Is there a way to catch this error without using errno or is there another workaround? Implementing a custom strto* do not seems like sane solution, but perhaps there is no other way?

[0] Similar example could be constructed for other functions in strto* family such as strtod, strtof, strtold, strtoll, strtoul and strtoull.

[1] http://man7.org/linux/man-pages/man3/strtol.3.html

[2] Is errno thread-safe? (also related question)

[3] Example in a "bare metal" project or in a low level RTOS such as Apache mynewt, Zephyr or FreeRTOS.

[4] Modified from interrupt or other context that the OS scheduler might provide. I believe these typically only manages the stack and nothing more.

sfrank
  • 121
  • 1
  • 5
  • is your program multithreaded? – OznOg May 11 '20 at 09:51
  • The man page says of `strtol` *"When the representation would cause an overflow, they return LONG_MAX or LONG_MIN."* And please see C18 §7.22.1.4 – Weather Vane May 11 '20 at 09:52
  • 1
    ...so unless `LONG_MAX` or `LONG_MIN` are acceptable inputs, these values tell you there was overflow without using `errno`. – Weather Vane May 11 '20 at 09:59
  • Calling anything that might set errno in an interrupt context, is ill advised in any case. In a multithreaded environment, it is possible that `errno` is _thread local storage_, but that might depend on your library implementation and its correct integration with your RTOS or thread-library. If they are from independent vendors or projects, there are no guarantees unless you have implemented the thread-safety yourself. – Clifford May 11 '20 at 14:46
  • @OznOg if you count interrupts as multithreaded, then yes. – sfrank May 11 '20 at 18:05
  • I think you don't call things that use errno on interrupts handlers, do you? so, not sure you have a problem... – OznOg May 12 '20 at 11:40
  • @OznOg I agree, errno should not be set from interrupts but it can be hard to guarantee it never happen. It is however reasonably that errno is set from another context such as a job, task or whatever your RTOS might call them, – sfrank May 13 '20 at 10:47
  • You may have multitasking on single CPU/threading context, BTW, If you have __real__ multithreaded context, you need memory barriers (or atomic errno) why you lib may not provide. – OznOg May 13 '20 at 12:28

2 Answers2

1

How to check strto...() overflow without errno?

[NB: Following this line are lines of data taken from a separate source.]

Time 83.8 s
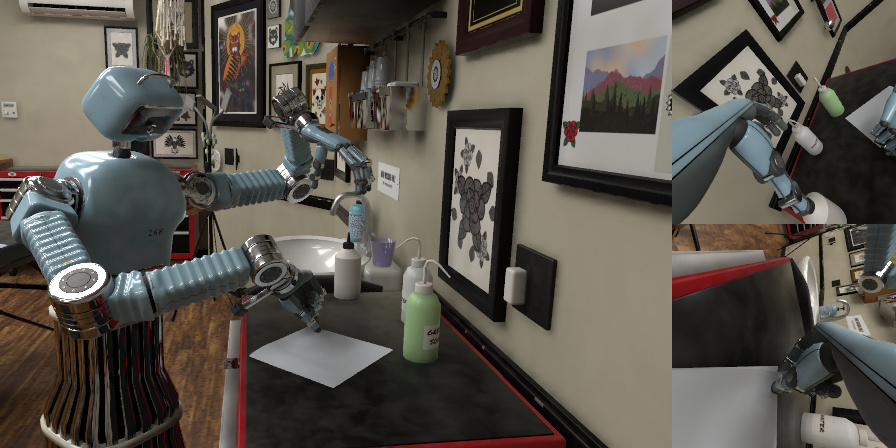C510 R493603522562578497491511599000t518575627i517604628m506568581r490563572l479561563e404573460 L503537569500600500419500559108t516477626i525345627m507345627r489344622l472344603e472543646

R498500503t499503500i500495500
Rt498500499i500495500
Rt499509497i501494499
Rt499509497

First, I'd doubt OP's assertion: "this is not the case in most real-time embedded systems[2] where errno is a global int - is this correct?"> Be that as it may, here are some ideas.

  1. For floating point (FP), re-writing strto...() is prone to failure. If your FP supports infinity, simply use isinf() to detect overflow - even if the input string was "INFINITY" - or test for such infinity strings.

Overflow for small values near 0.0 is a rabbit hole of issues for strto...(). I assume OP is not looking for overflow there.

  1. For integer strto...(), re-writing is not so hard. Easy to find good source code. If one still wants to avoid that for signed strto...(), call both as in strtol() and strtoul() and compare results. Overflow in the functions return results that do not compare. Works for in long range negatives like "-123" too. For unsigned strto...() - have to think on that.

    bool strtol_no_errno(const char *s, long *num) { *num = strtol(s, NULL, 0); unsigned long unum = strtoul(s, NULL, 0); return unum == (unsigned long) *num; }

  2. For integer strto(u)l(), when long is narrower than long long, just call strto(u)ll() and test if result is in range.


Test

#include <stdbool.h>
#include <stdio.h>

int main( ) {
  char buf[100] = "-1";
  for (int i = 0; i<21; i++) {
    long num;
    bool ok = strtol_no_errno(buf + 1, &num);
    printf("%30s %d %ld\n", buf + 1, ok, num);
    ok = strtol_no_errno(buf + 0, &num);
    printf("%30s %d %ld\n", buf, ok, num);
    strcat(buf, "0");
  }
}

Output

                         1 1 1
                        -1 1 -1
                        10 1 10
                       -10 1 -10
...
        100000000000000000 1 100000000000000000
       -100000000000000000 1 -100000000000000000
       1000000000000000000 1 1000000000000000000
      -1000000000000000000 1 -1000000000000000000
      10000000000000000000 0 9223372036854775807
     -10000000000000000000 0 -9223372036854775808
     100000000000000000000 0 9223372036854775807
    -100000000000000000000 0 -9223372036854775808
chux - Reinstate Monica
  • 143,097
  • 13
  • 135
  • 256
0

The first thing you should do is to sanitize the input. For example, if the string length without "0x" is larger than sizeof(long)*2, then the input is obviously too large. So start by verifying that.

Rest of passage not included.